A Piece of Cake: A Memoir
- Author: Cupcake Brown
- Language: English
- Subject: Prostitution, drug addiction
- Genre: Non-fiction
- Publisher: Crown
- Publication date: February 2006
- Publication place: United States
- Media type: hardcover; paperback; e-book; audiobook;
- Pages: 480
- ISBN: 978-1400052288

= A Piece of Cake: A Memoir =

Memoir by Cupcake Brown

A Piece of Cake: A Memoir is an autobiography by Cupcake Brown, published by Crown in 2006. The book describes Brown's descent into teenage prostitution and drug addiction.

Although doubt has been cast as to the veracity of events described in the memoir, Brown maintains that the events in the book are real.

==Plot summary==
The story begins in January 1975 when the female protagonist, born LaVetteMichelle Brown, gives a short account of why her mother named her Cupcake Brown. Brown's mother died in 1976, when Brown was age 11. Since her biological father only acquired custody because he wanted to receive social security checks, she and her brother were placed in a stranger's foster home, along with several other children. Their foster mother, Diane, forced them to clean her entire house every day and physically abused them if she wasn't satisfied. Diane's biological daughter, Connie, is also portrayed as sadistic, reportedly deriving pleasure from tormenting Brown and the other children who resided in the foster home. For example, she is quick to point out to Brown that she is the real (biological) child of Diane as opposed to being a foster child. Brown believes that Connie feels entitled to cause trouble for the foster children in any way that her cruel mind will allow because of her perceived higher familial status.

Within days of arriving, Brown is raped by her foster mother's nephew, Pete. Brown provides a frank account of how Pete thrusts a glass of rum and coke into her hand, tells her to drink it and how "everything happened so fast" afterwards. Although the drink makes Brown feel very good at first, she proceeds to relate what she describes as being a nightmare. She also decides that since God took her mother away from her as well as allowed the rape to happen to her, then He must not like Brown very much. She then decides that she hates God.

After months of unrelenting abuse, Brown runs away and ends up meeting a prostitute, Candy, who teaches her about life on the streets, including how to smoke marijuana, and introduces her to prostitution. Brown turns her first "trick" at age eleven. Her next foster father, under the guise of "cheerleading practice", traded her LSD and cocaine for oral sex.
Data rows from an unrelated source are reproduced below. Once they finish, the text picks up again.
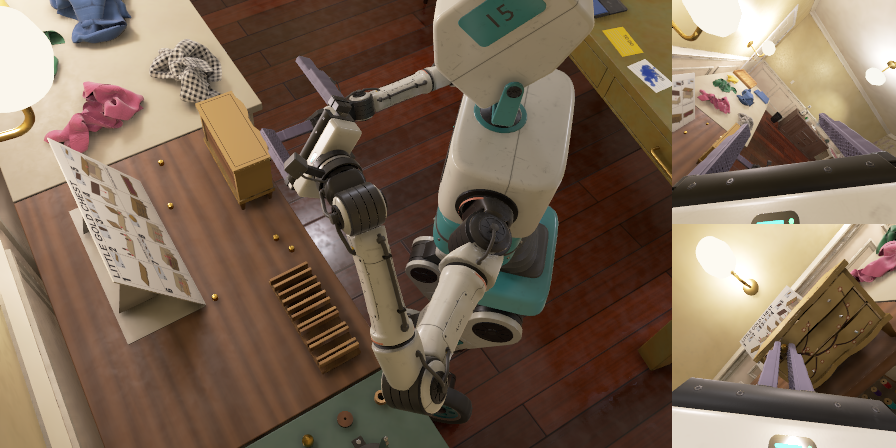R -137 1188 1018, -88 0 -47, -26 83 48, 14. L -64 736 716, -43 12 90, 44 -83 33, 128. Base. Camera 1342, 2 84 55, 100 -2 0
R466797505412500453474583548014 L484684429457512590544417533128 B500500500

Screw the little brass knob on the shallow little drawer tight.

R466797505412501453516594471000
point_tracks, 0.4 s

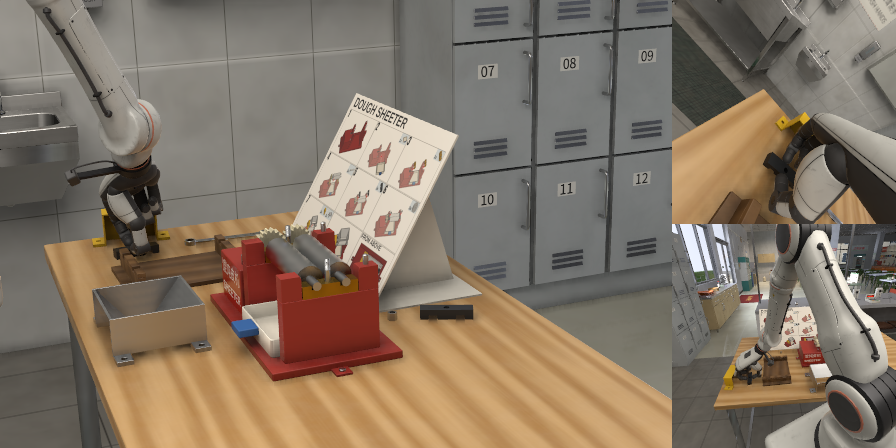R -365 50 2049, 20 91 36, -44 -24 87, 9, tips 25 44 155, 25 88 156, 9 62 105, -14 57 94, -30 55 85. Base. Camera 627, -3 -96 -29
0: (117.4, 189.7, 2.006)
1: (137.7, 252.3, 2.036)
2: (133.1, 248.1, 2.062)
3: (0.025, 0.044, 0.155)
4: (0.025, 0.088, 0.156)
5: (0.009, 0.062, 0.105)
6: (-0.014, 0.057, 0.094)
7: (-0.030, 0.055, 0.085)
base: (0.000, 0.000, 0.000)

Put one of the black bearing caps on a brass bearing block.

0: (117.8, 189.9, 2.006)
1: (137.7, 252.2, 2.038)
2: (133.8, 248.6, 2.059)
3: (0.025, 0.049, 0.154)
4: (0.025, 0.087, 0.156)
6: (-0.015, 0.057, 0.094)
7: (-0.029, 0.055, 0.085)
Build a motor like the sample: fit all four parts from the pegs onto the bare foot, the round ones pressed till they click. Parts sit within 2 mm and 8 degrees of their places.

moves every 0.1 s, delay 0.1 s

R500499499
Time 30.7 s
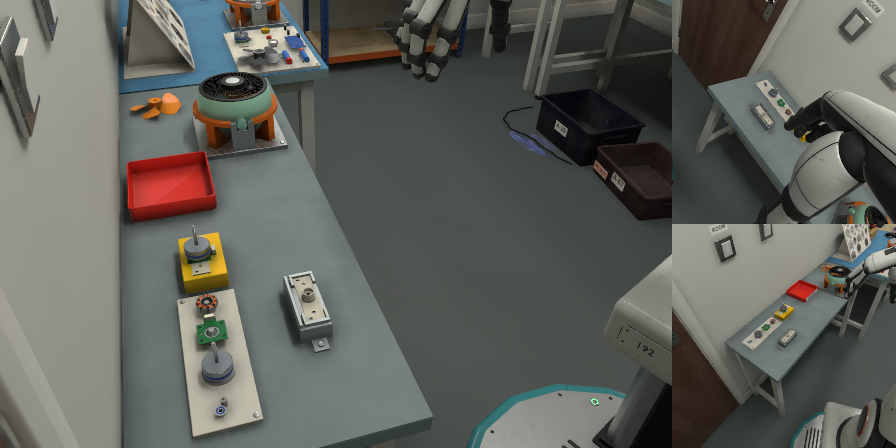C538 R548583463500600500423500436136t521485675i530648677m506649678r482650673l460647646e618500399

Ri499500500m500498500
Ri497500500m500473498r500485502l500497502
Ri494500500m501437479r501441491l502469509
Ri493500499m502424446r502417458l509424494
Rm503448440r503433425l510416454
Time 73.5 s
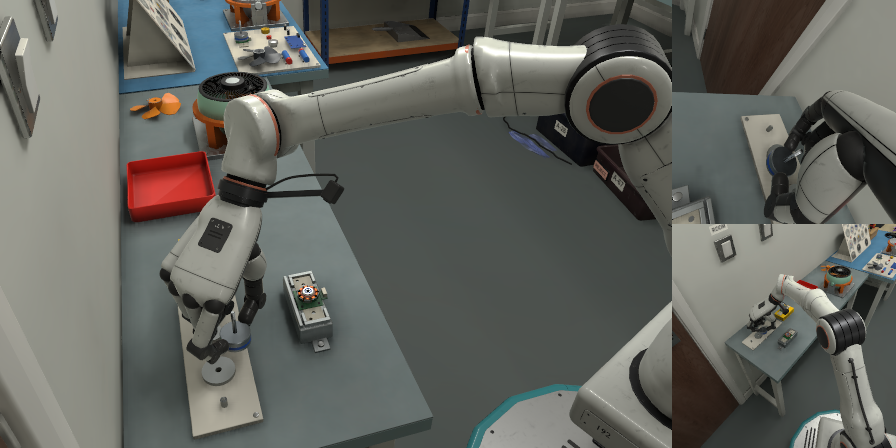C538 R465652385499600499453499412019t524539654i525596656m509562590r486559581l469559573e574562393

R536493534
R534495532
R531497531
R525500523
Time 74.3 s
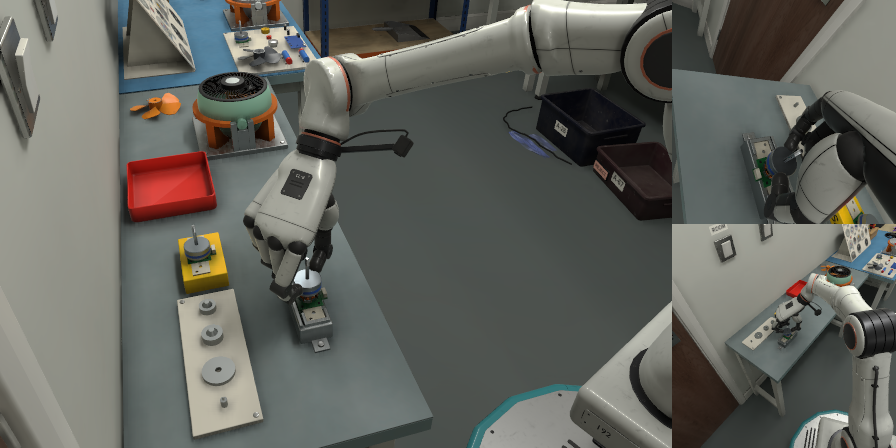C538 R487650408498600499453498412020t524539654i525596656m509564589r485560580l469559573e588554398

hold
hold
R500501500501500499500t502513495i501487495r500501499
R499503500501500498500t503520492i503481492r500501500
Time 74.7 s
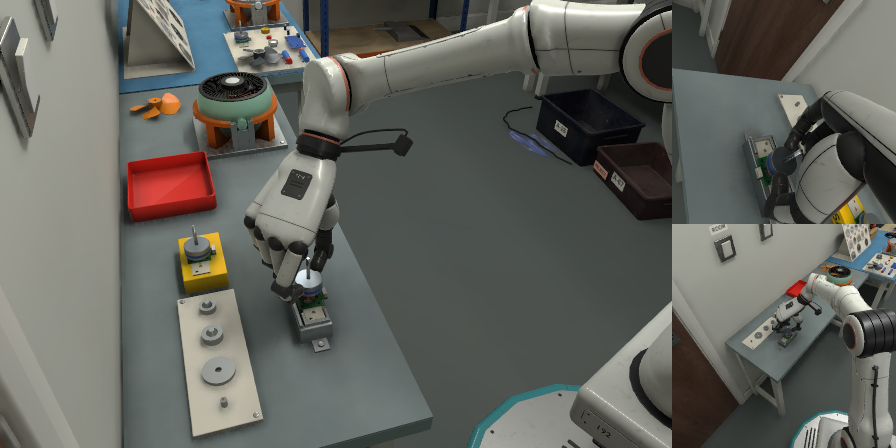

She later moved in with her great-aunt in South-Central Los Angeles, where she joined a gang. She narrowly survived a shooting when she was 13, and left the gang.

Later, a boyfriend teaches her how to freebase and introduces her to crack. Brown becomes what she calls a "trash-can junkie", indulging in as many drugs as she could find. When she woke up behind a dumpster one morning, scarcely dressed and possibly close to death, she admitted that she needed help. She then attends an addiction clinic, where she embarks upon her road to recovery, which is successful.